The traditional stand adopted by the Cuban Revolution, which was always opposed to any action that could jeopardize the life of civilians, is well known.
Although we resolutely supported the armed struggle against Batista's tyranny, we were, on principle, opposed to any terrorist action that could cause the death of innocent people. Such behavior, which has been maintained for more than half a century, gives us the right to express our views about such a sensitive matter.
On that day, at a public gathering that took place at Ciudad Deportiva, I expressed my conviction that international terrorism could never be erradicated through violence and war.

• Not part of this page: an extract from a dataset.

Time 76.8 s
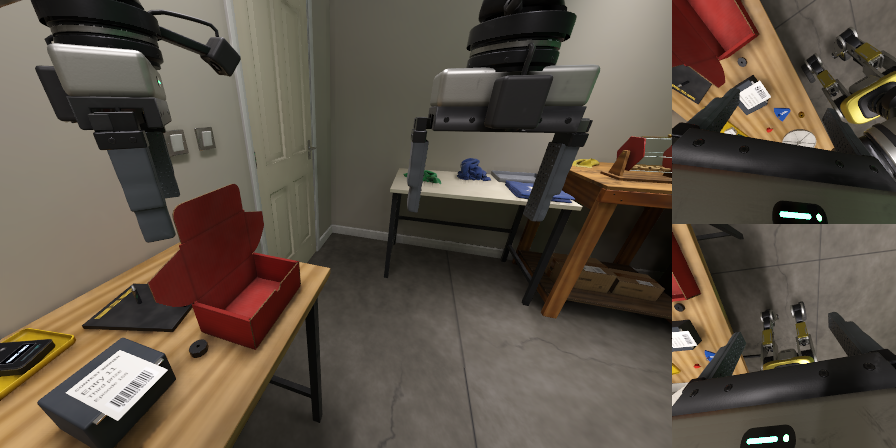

By the way, Bin Laden was, for many years, a friend of the US, a country that gave him military training; he was also an adversary of the USSR and Socialism. But, whatever the actions attributed to him, the assassination of an unarmed human being while surrounded by his own relatives is something abhorrent. Apparently this is what the government of the most powerful nation that has ever existed did.
In the carefully drafted speech announcing Bin Laden's death Obama asserts as follows:
"…And yet we know that the worst images are those that were unseen to the world. The empty seat at the dinner table. Children who were forced to grow up without their mother or their father. Parents who would never know the feeling of their child's embrace. Nearly 3,000 citizens taken from us, leaving a gaping hole in our hearts."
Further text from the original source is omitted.